I’m also interested in new interp and AI-steering techniques which derive from our results.
The main reason is that different channels that each code cheese locations (e.g. channel 42, channel 88) seem to initiate computations that each encourage cheese-pursuit conditional on slightly different conditions. We can think of each of these channels as a perceptual gate to a slightly different conditionally cheese-pursuing computation.
Great post! I’m looking forward to seeing future projects from Team Shard.
I’m curious why you frame channel 55 as being part of the agent’s “cheese-seeking motivation,” as opposed to simply encoding the agent’s belief about where the cheese is. Unless I’m missing something, I’d expect the latter to be as or more likely—in that when you change the cheese’s location, the thing that should straightforwardly change is the agent’s model of the cheese’s location.
In addition to what Peli said, I would consider “changes where the agent thinks the cheese is” to be part of “changing/retargeting the cheese-seeking motivation.” Ultimately, I think “cheese-seeking motivation” is shorthand for ~”a subgraph of the computational graph of a forward pass which locally attracts the agent to a target portion of the maze, where that target tracks the cheese when cheese is present.” And on that view, modifying channel 55 would be part of modifying cheese-seeking motivation.
Ultimately, “motivation” is going to reduce to non-motivational, primitive computational operations, and I think it’ll feel weird the first few times we see that happen. For example, I might wonder “where’s the motivation really at, isn’t this channel just noting where the cheese is?”.
This sequence of mental moves, where one boils talk about “motivations” or “goals” or “trying” down into non-motivational, purely mechanical circuit and feedback control patterns, and then also the reverse sequence of mental moves, where one reassembles motivational abstractions out of primitive operations, is possibly the biggest thing I wish I could get folks to learn. I think this is a pretty central pattern in “shard theory” discussions that feels missing from many other places.
I agree that motivation should reduce to low-level, primitive things, and also that changing the agent’s belief about where the cheese is lets you retarget behavior. However, I don’t expect edits to beliefs to let you scalably control what the agent does, in that if it’s smart enough and making sufficiently complicated plans you won’t have a reliable mapping from (world model state) to (abstract class of behavior executed by the agent), where when I say “abstract class of behavior” I mean things like “put the red balls in the blue basket” or “pet all the cats in the environment.”

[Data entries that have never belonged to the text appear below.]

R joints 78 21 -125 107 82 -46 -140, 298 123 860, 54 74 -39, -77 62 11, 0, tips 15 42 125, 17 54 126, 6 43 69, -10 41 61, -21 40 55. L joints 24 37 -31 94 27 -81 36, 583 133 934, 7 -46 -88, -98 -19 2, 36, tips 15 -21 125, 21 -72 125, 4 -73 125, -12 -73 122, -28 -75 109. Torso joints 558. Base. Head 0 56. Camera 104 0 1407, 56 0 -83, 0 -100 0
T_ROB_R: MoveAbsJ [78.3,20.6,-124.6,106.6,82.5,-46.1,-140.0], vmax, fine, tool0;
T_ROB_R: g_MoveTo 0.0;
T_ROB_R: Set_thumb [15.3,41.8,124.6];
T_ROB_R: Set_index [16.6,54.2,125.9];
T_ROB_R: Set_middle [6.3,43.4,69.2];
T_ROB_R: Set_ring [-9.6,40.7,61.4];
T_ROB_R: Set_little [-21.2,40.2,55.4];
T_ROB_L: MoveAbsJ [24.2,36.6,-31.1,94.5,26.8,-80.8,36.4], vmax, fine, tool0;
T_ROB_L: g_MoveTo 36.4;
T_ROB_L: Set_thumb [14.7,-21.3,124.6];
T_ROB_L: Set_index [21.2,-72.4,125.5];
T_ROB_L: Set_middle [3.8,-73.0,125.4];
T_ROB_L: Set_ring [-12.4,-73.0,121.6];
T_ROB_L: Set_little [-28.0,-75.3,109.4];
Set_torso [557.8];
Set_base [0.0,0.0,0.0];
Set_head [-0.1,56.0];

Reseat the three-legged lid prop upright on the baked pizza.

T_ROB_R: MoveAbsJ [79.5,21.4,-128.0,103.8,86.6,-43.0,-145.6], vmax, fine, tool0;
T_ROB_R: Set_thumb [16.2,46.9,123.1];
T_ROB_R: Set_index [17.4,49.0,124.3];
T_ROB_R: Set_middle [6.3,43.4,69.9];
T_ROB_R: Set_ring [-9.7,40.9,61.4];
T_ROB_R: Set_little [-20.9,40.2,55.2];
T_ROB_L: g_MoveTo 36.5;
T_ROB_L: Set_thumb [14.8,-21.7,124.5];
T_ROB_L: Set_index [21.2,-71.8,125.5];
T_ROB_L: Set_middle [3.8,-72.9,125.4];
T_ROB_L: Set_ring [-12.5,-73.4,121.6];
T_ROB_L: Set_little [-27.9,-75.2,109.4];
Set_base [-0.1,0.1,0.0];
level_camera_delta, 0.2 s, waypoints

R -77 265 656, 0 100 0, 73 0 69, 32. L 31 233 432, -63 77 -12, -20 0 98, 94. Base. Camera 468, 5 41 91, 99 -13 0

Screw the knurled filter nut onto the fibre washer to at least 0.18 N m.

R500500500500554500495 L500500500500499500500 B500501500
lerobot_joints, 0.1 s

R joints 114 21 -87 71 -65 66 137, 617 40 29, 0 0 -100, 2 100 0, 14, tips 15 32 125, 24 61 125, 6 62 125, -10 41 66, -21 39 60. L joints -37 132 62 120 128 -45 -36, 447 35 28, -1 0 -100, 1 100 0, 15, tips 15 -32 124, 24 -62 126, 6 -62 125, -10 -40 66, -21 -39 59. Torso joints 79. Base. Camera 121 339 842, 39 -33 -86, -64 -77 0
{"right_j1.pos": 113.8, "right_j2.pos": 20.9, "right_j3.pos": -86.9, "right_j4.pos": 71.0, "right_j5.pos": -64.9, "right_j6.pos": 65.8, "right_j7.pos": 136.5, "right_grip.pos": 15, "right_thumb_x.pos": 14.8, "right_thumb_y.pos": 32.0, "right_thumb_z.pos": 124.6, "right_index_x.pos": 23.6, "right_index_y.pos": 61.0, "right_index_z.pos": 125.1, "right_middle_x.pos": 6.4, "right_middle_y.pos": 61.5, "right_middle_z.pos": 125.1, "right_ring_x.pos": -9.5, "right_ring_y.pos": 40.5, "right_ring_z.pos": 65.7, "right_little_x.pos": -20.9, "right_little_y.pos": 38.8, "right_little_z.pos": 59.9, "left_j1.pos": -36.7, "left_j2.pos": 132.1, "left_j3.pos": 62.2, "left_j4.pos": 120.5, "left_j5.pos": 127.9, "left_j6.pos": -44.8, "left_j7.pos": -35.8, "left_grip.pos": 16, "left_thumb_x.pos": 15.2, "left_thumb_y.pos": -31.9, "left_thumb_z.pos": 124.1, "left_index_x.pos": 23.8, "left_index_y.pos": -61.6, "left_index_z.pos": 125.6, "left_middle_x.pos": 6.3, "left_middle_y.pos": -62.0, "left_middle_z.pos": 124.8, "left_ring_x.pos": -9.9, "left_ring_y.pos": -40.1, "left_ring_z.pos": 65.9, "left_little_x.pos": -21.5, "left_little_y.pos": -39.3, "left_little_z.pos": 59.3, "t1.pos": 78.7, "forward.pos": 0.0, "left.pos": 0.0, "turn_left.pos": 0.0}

It also seems plausible to me that there exist parts of the agent that do allow for scalable control through modification, and this is what I would refer to as “the values” (the classic example here is a utility function, though things like RL agents might not have those).
But maybe you’re studying the structure of motivational circuitry with a downstream objective other than “scalable control,” in which case this objection doesn’t necessarily apply.
Agreed.
Yeah, I don’t think it’s very practical to retarget the search for AGI, and “scalable control via internal retargeting” isn’t the main thing which excited me about this line of research. I’m more interested in understanding the structure of learned motivational circuitry, and thereby having a better idea of inductive biases and how to structure training processes so as to satisfy different training goals.
I’m also interested in new interp and AI-steering techniques which derive from our results.
The main reason is that different channels that each code cheese locations (e.g. channel 42, channel 88) seem to initiate computations that each encourage cheese-pursuit conditional on slightly different conditions. We can think of each of these channels as a perceptual gate to a slightly different conditionally cheese-pursuing computation.